The equation of orbit for a particle moving under a central force is as follows.

$$ \frac{ d ^{2}u}{ d \theta^{2} } + u=-\frac{1}{ml^{2}u^{2}}F(u^{-1}) $$

Here, $u={\textstyle \frac{1}{r}}$. Since we want to solve the problem with respect to gravity, let’s say $F=-\frac{GMm}{r^{2}}=-\frac{k}{r^{2}}$. $M$ is the mass of the body providing the central force (specifically, this means the mass of the Sun here), and $m$ is the mass of the moving body. Then, the equation of orbit becomes the following.

$$ \frac{ d ^{2}u}{ d \theta^{2} }+u=\frac{k}{ml^{2}} $$

The solution to the above differential equation is as follows.
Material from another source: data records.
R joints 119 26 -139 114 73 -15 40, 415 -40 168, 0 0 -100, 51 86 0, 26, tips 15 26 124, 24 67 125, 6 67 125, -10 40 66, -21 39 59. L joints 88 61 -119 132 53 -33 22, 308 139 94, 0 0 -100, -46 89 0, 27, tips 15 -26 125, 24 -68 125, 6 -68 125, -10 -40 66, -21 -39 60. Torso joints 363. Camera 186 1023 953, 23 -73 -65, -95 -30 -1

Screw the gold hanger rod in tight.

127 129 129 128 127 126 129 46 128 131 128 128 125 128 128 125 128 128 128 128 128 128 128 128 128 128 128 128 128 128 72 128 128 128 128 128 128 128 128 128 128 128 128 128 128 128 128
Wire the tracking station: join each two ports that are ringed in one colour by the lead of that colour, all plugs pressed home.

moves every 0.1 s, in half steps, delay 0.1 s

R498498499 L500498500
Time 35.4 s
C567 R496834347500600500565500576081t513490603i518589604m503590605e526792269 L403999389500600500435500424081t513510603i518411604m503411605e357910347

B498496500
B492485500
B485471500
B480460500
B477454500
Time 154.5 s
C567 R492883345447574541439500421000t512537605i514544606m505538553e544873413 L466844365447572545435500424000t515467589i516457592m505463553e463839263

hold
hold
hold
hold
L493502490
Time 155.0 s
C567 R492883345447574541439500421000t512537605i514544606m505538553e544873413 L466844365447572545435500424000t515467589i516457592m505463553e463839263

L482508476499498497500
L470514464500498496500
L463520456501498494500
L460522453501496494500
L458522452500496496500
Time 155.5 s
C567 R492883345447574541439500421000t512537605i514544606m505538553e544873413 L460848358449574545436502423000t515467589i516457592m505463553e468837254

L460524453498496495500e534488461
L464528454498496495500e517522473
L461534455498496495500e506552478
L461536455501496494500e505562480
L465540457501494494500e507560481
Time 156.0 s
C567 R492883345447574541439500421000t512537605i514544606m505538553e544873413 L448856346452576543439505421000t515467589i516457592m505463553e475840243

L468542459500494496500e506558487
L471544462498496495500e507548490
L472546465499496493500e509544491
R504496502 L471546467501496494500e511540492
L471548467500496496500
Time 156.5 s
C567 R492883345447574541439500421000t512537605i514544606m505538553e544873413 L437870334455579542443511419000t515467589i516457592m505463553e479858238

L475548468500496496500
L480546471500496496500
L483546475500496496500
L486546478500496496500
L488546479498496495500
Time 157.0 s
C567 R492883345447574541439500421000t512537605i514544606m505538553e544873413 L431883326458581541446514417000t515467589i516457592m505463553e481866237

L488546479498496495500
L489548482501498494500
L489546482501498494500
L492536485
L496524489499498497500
$$ u=A\cos\theta+\frac{k}{ml^{2}} $$

In this case, $A$ is a constant. Rearranging the above formula with respect to $r$ gives the following equation.

$$ \begin{align*} r=\frac{1}{u}&=\frac{1}{k/ml^{2}+A\cos\theta} \\ &= \frac{ml^{2}/k }{1+(Aml^{2}/k)\cos\theta} \end{align*} $$

This equation is the same as the equation of an ellipse with the focus at the origin represented in polar coordinates. In fact, the equation of an ellipse with a semi-major axis of $\alpha$ and an eccentricity of $\epsilon$ in polar coordinates is as follows.
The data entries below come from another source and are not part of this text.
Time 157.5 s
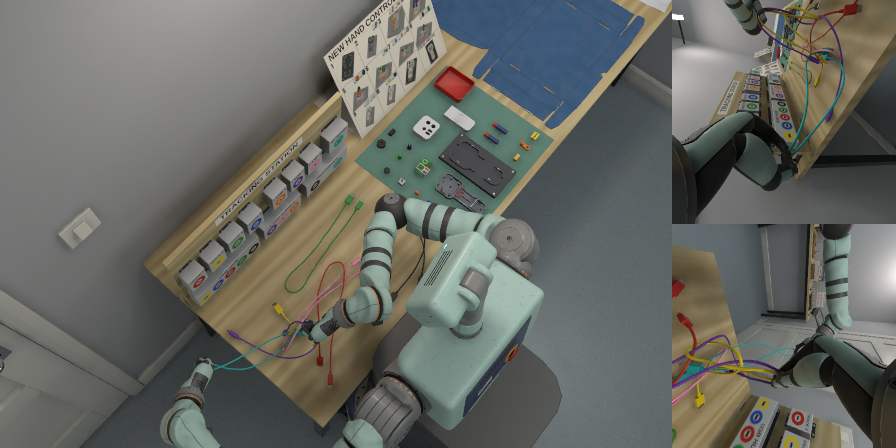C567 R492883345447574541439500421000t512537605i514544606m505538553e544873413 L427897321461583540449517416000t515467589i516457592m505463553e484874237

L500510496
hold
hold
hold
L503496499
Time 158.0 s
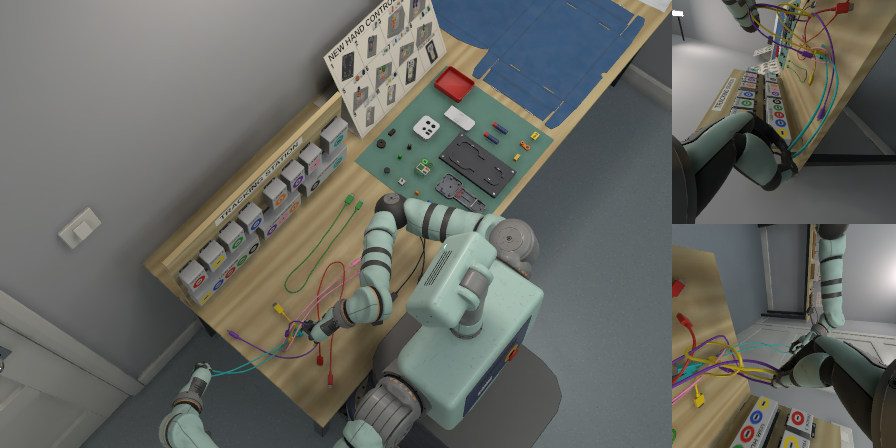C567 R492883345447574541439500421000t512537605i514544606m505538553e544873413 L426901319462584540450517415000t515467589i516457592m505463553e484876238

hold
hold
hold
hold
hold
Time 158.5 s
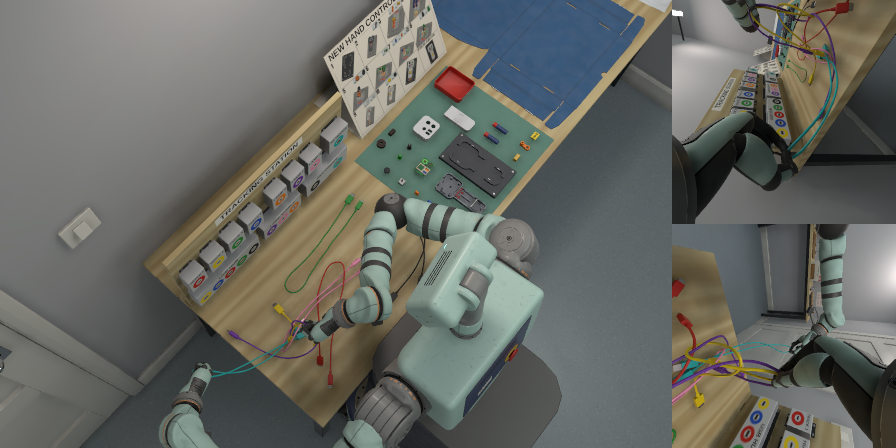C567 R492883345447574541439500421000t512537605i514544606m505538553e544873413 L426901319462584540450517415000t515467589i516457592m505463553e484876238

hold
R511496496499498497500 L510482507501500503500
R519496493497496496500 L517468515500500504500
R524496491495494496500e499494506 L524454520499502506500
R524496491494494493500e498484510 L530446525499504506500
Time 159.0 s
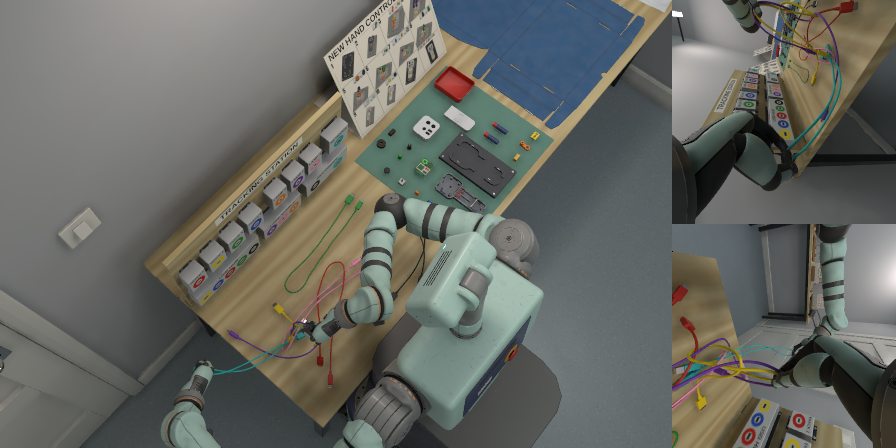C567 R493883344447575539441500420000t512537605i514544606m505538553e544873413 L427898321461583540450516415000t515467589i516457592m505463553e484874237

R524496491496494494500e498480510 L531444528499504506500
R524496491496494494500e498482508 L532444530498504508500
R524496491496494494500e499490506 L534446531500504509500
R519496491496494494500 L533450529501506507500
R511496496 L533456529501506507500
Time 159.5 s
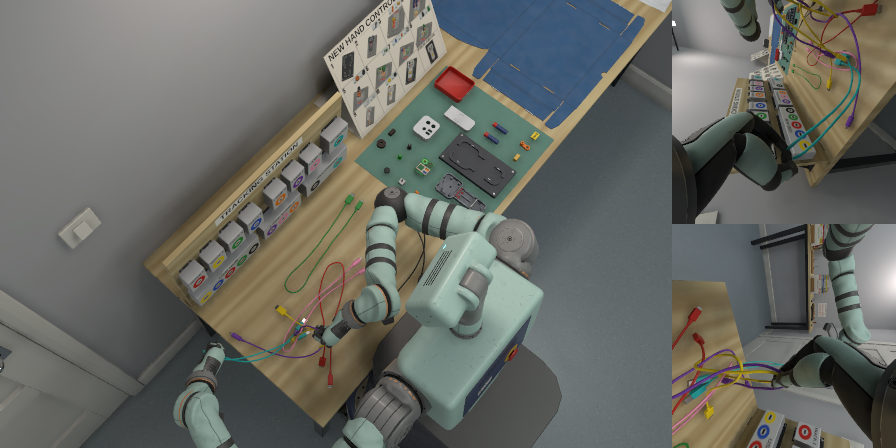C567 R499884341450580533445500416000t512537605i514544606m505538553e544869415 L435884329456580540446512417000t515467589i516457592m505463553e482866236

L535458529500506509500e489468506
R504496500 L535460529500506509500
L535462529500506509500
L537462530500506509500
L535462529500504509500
$$ r=\frac{\alpha}{1+\epsilon \cos\theta } $$

Therefore, the orbit of a planet revolving around the Sun due to gravity is an ellipse with the Sun at one focus, a semi-major axis of $\alpha=\frac{ml^{2}}{k}=\frac{l^{2}}{GM}$, and an eccentricity of $\epsilon=\frac{Aml^{2}}{k}=\frac{Al^{2}}{GM}$.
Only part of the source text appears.